Archive | 2 août 2020

Meurtres au programme de Susan

Nord-Michigan de Jim Harrison

Présentation de l’éditeur :

Fils d’un émigré suédois, le héros de ce roman exerce la profession d’instituteur dans une bourgade rurale du Michigan. Il partage ses loisirs entre la chasse, la pêche et les soirées à la taverne voisine. Et les nuits avec Rosalee, l’amie d’enfance, paisible et passionnée à la fois. Mais survient Catherine, une de ses jeunes élèves, âgée de dix-sept ans et très affranchie qui va bouleverser le cours des choses. Sur ce thème presque banal, Harrison a composé le plus simple mais aussi le plus beau de tous ses romans.

Mon avis :

Ce roman est, au fond, une histoire simple. Nous sommes au fin fond de l’état du Michigan, dans le Nord, comme l’indique le titre. Joseph est le personnage principal de ce roman. Il est le descendant d’émigré suédois. Enfant, il a été victime d’un grave accident et c’est grâce au médecin de famille qu’il a pu conserver sa jambe – il boite, certes, mais l’accident aurait pu avoir des conséquences bien plus grave. Il est instituteur, et tous les ans, il organise une sortie pour ses élèves qui ne quitteront certainement jamais le Nord Michigan, en dépit, parfois, de leurs aspirations. Le médecin qui l’a soigné dans son enfance est resté un ami, presque un père pour lui – et tant pis s’il boit, cela n’ôte rien à sa profonde humanité. Le frère de Joseph, Orin, est mort à la guerre – pas la seconde guerre mondiale, non, pas la guerre du Vietnam, non, mais la guerre de Corée, qui a eu lieu, chronologiquement, entre les deux, et dont on parle moins en littérature. Il est très proche de Rosalee, la veuve de son frère, une amie d’enfance avec laquelle, peut-être, il aurait pu vivre, avec laquelle, peut-être, il peut encore se mettre en ménage : elle représente la stabilité, l’amour de la terre, et Joseph est particulièrement sensible à la beauté de la nature, la beauté du Michigan, et il n’est pas prêt à quitter ses lieux.
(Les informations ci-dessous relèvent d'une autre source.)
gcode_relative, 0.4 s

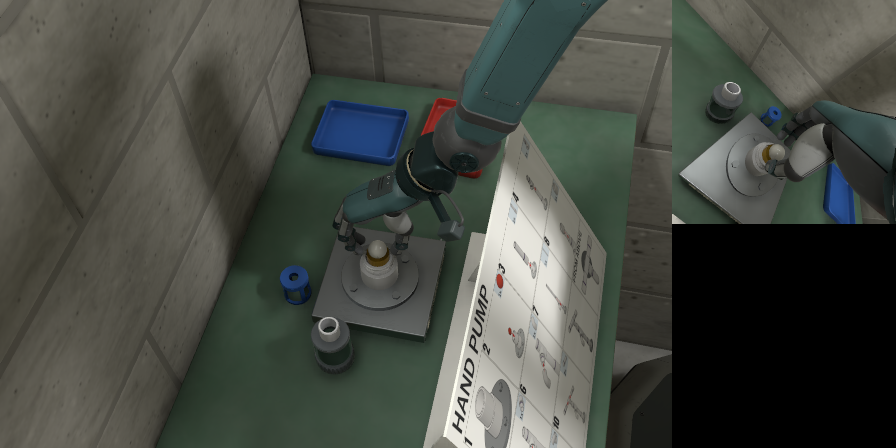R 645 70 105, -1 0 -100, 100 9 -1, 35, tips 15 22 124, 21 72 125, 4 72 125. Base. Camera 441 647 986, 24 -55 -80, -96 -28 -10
Ce n’est pas le cas de Catherine. Elle est une de ses élèves. Elle a grandi dans une famille dysfonctionnelle – déjà. Elle devient sa maîtresse, et Joseph ne sait plus, ne sait pas ce qu’il doit faire. Il sait qu’il est des choses qui ne sont pas possibles sur la durée, il sait que ce n’est pas bien d’avoir cette relation avec son élève, il sait qu’il faut autre chose à la jeune fille – une autre vie, d’autres débouchés que ceux que peuvent offrir cette bourgade rurale.

Ce livre nous offre la peinture d’un état rural après la guerre, ces description de ces paysages, et de ceux qui vivent au milieu d’eux. C’est l’histoire aussi d’un homme qui doit faire un choix, lui qui, pour sa vie personnelle, s’est un peu laisser porter par les événements, un homme qui se souvient du chemin que lui et ses ancêtres ont parcouru pour en arriver là où il est.